Hartford’s Swedish Emanuel Methodist Church was organized in 1896. The congregation worshiped in a room in the Boardman Building on Asylum Street before moving to a church building at the corner of Hungerford and Grand Streets in 1899. In 1921 the church dedicated its second building at the corner of Boulevard and Lockwood Terrace in West Hartford. Originally services were conducted only in Swedish, but in 1941 the Eastern Swedish Conference was dissolved and the church affiliated with the East New York Conference of the Methodist Church, discontinuing the use of Swedish. In 1957 the church acquired property at 1358 New Britain Avenue and soon began construction of what is now the Westb Hartford United Methodist Church. That same year the old church on Boulevard was sold and became the Boulevard Baptist Church.
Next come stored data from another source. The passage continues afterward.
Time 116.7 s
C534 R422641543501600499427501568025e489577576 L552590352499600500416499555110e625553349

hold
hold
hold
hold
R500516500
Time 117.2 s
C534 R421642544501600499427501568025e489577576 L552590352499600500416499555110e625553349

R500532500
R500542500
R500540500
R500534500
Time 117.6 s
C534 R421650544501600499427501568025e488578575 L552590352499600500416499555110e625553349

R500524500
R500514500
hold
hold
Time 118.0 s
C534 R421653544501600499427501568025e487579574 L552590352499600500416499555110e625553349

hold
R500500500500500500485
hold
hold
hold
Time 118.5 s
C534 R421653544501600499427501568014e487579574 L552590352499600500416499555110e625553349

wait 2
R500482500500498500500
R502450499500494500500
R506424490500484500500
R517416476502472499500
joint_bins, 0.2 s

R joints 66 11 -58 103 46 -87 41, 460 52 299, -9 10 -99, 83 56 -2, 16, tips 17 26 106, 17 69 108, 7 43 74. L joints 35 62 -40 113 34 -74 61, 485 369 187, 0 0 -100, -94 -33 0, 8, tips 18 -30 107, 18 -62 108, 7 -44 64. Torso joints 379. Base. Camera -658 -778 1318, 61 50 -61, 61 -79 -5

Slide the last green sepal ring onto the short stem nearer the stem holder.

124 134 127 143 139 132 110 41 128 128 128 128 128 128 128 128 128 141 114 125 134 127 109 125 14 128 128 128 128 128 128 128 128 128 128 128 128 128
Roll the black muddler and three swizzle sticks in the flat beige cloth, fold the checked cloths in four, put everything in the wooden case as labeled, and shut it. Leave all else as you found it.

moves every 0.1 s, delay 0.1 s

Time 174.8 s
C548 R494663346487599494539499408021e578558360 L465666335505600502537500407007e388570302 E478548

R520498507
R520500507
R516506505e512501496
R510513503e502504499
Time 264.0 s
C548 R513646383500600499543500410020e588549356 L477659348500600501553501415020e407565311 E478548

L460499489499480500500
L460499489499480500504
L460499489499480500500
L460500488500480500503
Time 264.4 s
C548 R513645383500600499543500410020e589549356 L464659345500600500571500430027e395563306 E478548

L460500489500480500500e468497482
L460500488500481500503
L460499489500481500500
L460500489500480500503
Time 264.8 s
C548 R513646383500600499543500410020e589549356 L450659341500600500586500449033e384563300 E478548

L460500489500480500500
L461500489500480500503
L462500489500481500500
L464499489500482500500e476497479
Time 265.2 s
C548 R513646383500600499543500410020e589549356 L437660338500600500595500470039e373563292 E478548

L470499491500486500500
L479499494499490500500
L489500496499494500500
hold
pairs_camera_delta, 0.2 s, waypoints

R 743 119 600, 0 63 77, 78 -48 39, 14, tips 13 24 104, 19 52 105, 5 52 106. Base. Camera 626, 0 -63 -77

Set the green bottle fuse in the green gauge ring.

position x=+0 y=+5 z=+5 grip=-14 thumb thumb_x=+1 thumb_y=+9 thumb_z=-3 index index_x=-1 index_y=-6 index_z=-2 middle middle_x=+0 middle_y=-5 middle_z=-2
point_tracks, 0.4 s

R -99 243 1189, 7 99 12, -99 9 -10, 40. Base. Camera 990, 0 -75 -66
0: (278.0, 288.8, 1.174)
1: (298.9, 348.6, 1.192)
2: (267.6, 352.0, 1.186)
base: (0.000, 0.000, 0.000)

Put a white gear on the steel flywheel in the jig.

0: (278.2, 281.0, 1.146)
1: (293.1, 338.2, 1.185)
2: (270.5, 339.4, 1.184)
Today the building is home to Angels On Assignment Christian Church and Jesus the Cornerstone Pentecostal Church of Hartford.

Nathaniel B. Wheeler House (1852)

Wheeler House

Nathaniel B. Wheeler, partner in Wheeler & Wilson, manufacturers of sewing machines, acquired land near the Green in Watertown (now 14 Woodbury Road) from Alanson Warren, Sr., on which he built an Italianate house in 1852. Later owners of the house, Harry H. and Charlotte Heminway, hired Waterbury architect Wilfred Griggs to remodel the house. In 1914 it was altered to the Colonial Revival style with the addition of front and rear two-level porches, French doors on the east side and a fanlight over the main entrance.